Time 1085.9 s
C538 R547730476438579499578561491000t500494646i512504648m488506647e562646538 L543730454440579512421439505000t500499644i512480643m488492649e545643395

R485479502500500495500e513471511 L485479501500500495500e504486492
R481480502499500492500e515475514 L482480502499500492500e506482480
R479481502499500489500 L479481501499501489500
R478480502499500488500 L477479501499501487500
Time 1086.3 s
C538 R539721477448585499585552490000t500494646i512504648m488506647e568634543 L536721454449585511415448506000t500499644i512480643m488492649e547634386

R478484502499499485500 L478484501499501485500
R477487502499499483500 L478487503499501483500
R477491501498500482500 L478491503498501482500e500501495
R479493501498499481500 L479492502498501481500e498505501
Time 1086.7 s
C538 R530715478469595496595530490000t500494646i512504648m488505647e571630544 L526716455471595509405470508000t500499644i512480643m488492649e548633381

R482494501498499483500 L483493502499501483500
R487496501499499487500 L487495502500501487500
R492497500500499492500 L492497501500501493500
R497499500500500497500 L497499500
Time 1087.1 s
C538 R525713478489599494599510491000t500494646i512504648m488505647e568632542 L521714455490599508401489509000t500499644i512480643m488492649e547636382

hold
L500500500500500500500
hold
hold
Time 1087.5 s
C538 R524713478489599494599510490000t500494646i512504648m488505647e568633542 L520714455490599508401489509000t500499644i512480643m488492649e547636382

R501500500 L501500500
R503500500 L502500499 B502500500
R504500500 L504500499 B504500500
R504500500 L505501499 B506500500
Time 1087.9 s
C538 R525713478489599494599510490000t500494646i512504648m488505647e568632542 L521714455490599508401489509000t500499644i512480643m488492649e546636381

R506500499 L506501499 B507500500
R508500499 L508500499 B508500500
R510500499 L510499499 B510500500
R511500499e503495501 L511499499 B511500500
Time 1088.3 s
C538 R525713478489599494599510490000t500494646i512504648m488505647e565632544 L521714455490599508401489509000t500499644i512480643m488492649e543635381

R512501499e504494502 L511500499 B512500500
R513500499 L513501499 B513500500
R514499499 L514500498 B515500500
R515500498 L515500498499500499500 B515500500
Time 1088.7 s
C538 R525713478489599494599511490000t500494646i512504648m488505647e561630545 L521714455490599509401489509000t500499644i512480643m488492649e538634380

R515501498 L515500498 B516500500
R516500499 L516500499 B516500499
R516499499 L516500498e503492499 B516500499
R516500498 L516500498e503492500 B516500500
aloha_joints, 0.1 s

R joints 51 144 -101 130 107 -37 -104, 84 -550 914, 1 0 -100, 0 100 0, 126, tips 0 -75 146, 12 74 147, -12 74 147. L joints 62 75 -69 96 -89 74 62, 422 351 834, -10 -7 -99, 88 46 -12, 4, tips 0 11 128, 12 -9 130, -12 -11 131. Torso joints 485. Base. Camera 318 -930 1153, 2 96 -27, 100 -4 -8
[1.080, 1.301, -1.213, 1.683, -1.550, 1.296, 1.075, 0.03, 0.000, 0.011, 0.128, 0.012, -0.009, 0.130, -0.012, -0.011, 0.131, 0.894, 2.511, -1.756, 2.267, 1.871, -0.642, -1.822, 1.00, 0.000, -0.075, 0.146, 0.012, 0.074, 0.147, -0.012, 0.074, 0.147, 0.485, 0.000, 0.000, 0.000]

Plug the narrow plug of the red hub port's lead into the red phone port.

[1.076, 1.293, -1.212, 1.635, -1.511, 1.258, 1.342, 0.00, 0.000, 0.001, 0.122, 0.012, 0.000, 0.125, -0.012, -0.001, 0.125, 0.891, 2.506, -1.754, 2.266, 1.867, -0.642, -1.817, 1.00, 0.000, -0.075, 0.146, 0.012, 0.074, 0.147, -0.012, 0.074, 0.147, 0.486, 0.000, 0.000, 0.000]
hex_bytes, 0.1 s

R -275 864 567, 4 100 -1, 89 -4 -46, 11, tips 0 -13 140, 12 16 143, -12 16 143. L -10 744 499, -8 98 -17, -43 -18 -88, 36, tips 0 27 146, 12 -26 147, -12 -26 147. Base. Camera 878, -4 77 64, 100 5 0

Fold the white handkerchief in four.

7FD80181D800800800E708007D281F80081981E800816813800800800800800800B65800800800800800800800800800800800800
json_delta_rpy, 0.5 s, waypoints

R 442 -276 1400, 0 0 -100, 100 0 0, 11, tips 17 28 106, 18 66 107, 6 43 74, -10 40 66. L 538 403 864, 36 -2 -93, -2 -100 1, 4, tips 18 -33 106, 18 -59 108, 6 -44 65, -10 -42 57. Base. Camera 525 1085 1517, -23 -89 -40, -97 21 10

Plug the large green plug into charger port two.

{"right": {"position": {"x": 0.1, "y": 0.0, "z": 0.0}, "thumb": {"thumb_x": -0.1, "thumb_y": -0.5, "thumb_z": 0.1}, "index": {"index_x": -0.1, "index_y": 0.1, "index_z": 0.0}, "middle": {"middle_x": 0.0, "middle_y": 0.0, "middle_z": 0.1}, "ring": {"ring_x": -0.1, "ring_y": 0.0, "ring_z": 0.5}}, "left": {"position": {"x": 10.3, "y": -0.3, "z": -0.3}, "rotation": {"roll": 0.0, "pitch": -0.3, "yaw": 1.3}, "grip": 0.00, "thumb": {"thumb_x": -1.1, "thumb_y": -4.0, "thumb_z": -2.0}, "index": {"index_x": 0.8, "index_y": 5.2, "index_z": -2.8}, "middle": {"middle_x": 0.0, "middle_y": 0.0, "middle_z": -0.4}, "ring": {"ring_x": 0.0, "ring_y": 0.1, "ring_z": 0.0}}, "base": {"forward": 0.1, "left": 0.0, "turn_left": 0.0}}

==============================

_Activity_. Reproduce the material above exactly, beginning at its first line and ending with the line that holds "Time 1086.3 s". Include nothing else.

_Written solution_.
Time 1085.9 s
C538 R547730476438579499578561491000t500494646i512504648m488506647e562646538 L543730454440579512421439505000t500499644i512480643m488492649e545643395

R485479502500500495500e513471511 L485479501500500495500e504486492
R481480502499500492500e515475514 L482480502499500492500e506482480
R479481502499500489500 L479481501499501489500
R478480502499500488500 L477479501499501487500
Time 1086.3 s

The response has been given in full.